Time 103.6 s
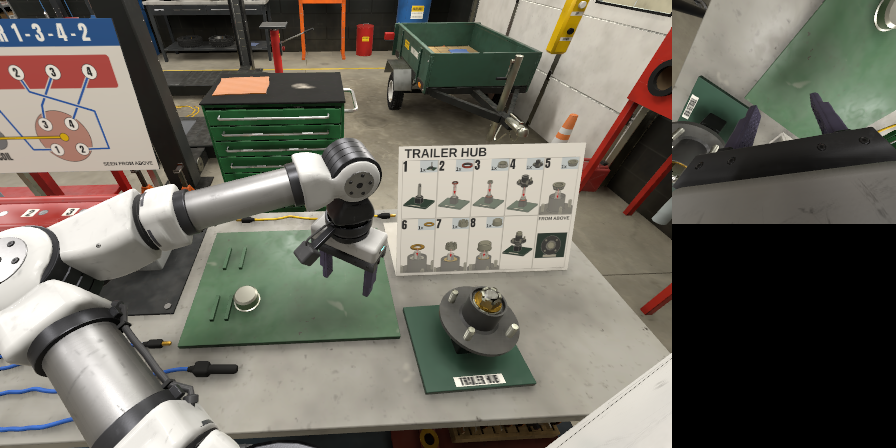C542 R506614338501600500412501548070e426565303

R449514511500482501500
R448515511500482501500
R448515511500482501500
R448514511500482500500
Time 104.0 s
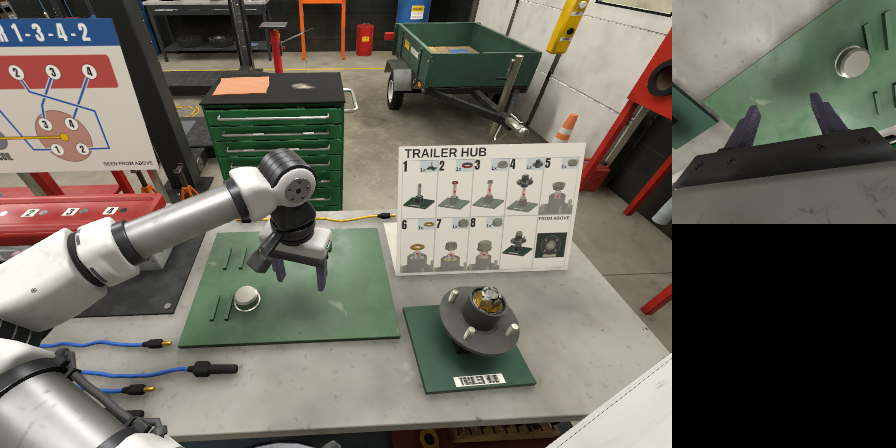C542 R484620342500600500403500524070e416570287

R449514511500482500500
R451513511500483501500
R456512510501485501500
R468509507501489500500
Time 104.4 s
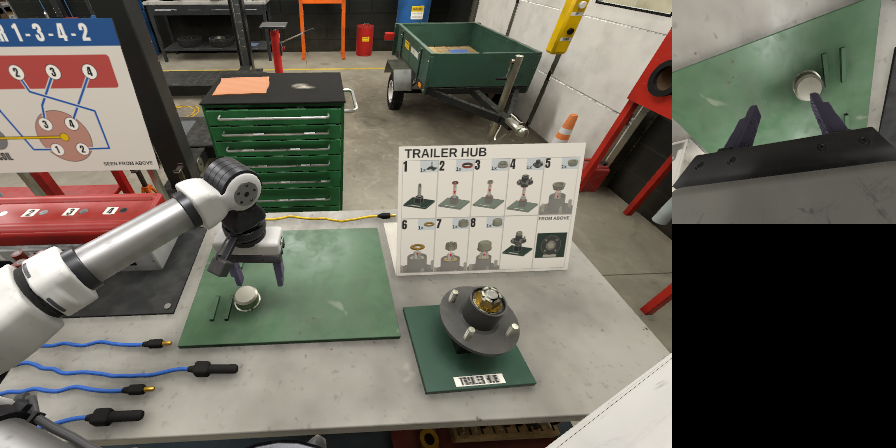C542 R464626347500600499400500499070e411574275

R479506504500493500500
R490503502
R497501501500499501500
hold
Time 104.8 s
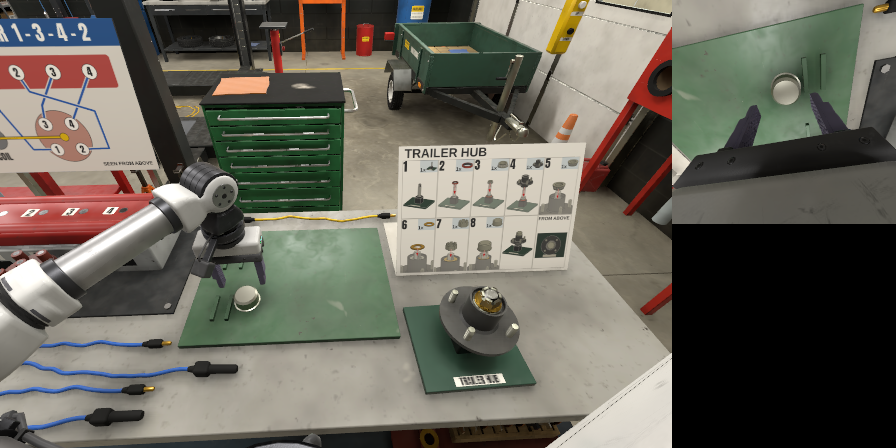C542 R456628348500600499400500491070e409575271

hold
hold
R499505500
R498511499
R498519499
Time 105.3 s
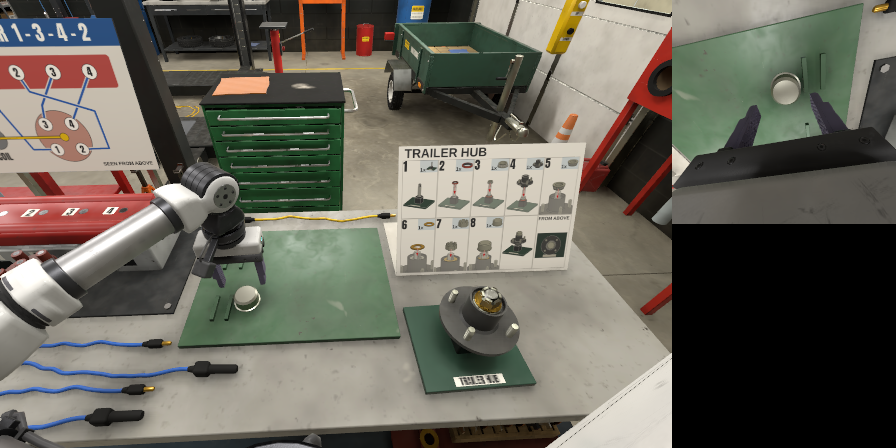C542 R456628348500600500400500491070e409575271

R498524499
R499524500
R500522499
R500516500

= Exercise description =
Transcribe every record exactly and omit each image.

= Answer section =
Time 103.6 s
C542 R506614338501600500412501548070e426565303

R449514511500482501500
R448515511500482501500
R448515511500482501500
R448514511500482500500
Time 104.0 s
C542 R484620342500600500403500524070e416570287

R449514511500482500500
R451513511500483501500
R456512510501485501500
R468509507501489500500
Time 104.4 s
C542 R464626347500600499400500499070e411574275

R479506504500493500500
R490503502
R497501501500499501500
hold
Time 104.8 s
C542 R456628348500600499400500491070e409575271

hold
hold
R499505500
R498511499
R498519499
Time 105.3 s
C542 R456628348500600500400500491070e409575271

R498524499
R499524500
R500522499
R500516500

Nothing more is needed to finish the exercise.